According to Abernathy et al (1991), fish ways (fish passage) have been constructed worldwide and have proved to help mitigate many fisheries globally. Nevertheless, in order to assure the effectiveness of the fish ways, it is important that fish passage design criteria are established for local species and conditions of the specific region, and not adopted from studies conducted elsewhere. Fish passage systems may provide a means to mitigate the barrier effect of dams on migrating fish species. Even though design criteria were initially developed for the fish fauna of temperate regions, they are widely used in tropical rivers with relative success (Brett et al, 1998). A fish passage concept has been developed for a hydroelectric power project on the Niger River in the absence of suitable fish passage design criteria.

The design of a fish passage, the effectiveness of which is closely linked to the water velocities and flow patterns, should take into account the behaviour of the target species. Thus the water velocities in the passage must be compatible with their swimming capacity and behaviour. A large water level difference between pools, excessive aeration or turbulence, large eddies or low flow velocities can act as a barrier for fish. In addition to hydraulic factors, fish are sensitive to other environmental parameters (level of dissolved oxygen, temperature, noise, light, odour, etc.), which can have a deterrent effect. Downstream fish passage technologies are much less advanced than those for upstream passage. Obviously, this is partly due to the fact that efforts towards reestablishing free movement for migrating fish began with the construction of upstream fish passage facilities and that downstream migration problems have only more recently been taken into consideration. Second, the development of effective facilities for downstream migration is much more difficult and complex. Research continues to improve downstream passage, especially at large obstacles where satisfactory solutions were scarce (EPRI 1994).

Design for fish passage can either be a low flow or high flow. Design low flow for fish passage is the mean daily average stream flow that is exceeded 95% of the time during periods when migrating fish are normally present at the site. This is determined by summarizing the previous 25 years of mean daily stream flows occurring during the fish passage season, or by an appropriate artificial stream flow duration methodology if stream flow records are not available (Clay, 1995). Shorter data sets of stream flow records may be useable if they encompass a broad range of flow conditions. The fish passage design low flow is the lowest stream flow for which migrants are expected to be present, migrating, and dependent on the proposed facility for safe passage.
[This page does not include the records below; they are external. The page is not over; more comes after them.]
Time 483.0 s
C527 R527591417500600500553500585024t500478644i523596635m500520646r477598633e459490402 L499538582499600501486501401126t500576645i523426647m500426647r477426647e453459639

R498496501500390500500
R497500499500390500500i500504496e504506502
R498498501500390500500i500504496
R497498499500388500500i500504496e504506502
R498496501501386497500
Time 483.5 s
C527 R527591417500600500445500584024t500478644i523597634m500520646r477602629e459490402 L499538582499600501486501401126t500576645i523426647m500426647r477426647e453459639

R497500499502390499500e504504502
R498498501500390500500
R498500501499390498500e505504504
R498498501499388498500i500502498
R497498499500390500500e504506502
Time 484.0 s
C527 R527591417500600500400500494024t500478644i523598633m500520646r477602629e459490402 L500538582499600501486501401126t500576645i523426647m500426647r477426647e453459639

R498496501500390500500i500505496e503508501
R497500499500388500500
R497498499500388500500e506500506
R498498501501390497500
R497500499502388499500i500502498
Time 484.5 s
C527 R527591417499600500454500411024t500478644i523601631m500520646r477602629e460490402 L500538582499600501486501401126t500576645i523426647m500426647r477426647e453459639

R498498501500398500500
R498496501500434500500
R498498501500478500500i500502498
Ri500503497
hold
Design high flow for fish passage is the mean daily average stream flow that is exceeded 5% of the time during periods when migrating fish are normally present at the site. This is determined by summarizing the previous 25 years of mean daily stream flows occurring during the fish passage season, or by an appropriate artificial stream flow duration methodology if stream flow records are not available. Shorter data sets of stream flow records may be used if they encompass a broad range of flow conditions. The fish passage design high flow is the highest stream flow for which migrants are expected to be present, migrating, and dependent on the proposed facility for safe passage (Clay, 1995). However, this study is examining the application of fish passage design principles to enhance sustainability of inland fishery resources in the west Africans waters considering Niger River as the case study.

 

1.2   STATEMENT OF THE PROBLEM
Any form of conduit, channel, lift, other device or structure which facilitates the free passage of migrating fish over, through or around any dam or other obstruction, whether natural or man-made, in either an upstream or a downstream direction can be considered as fish passage which the application can enhance the sustainability of the inland fisheries resources. In the past the provision of fish passes has usually only been concerned with the upstream migration of the diadromous (sea to freshwater cycle) migratory salmonid species. In recent years interest has widened to include the potadromous (within fresh water) coarse fish species, and other diadromous species such as eels and shad. This study seeks to encourage the consideration of fish passes for the all species. Recently there has been an upsurge in the use of existing, and sometimes new, obstructions for the purposes of electricity generation by hydropower. It is essential in such projects that account is taken of fish passage needs both in the upstream and downstream directions.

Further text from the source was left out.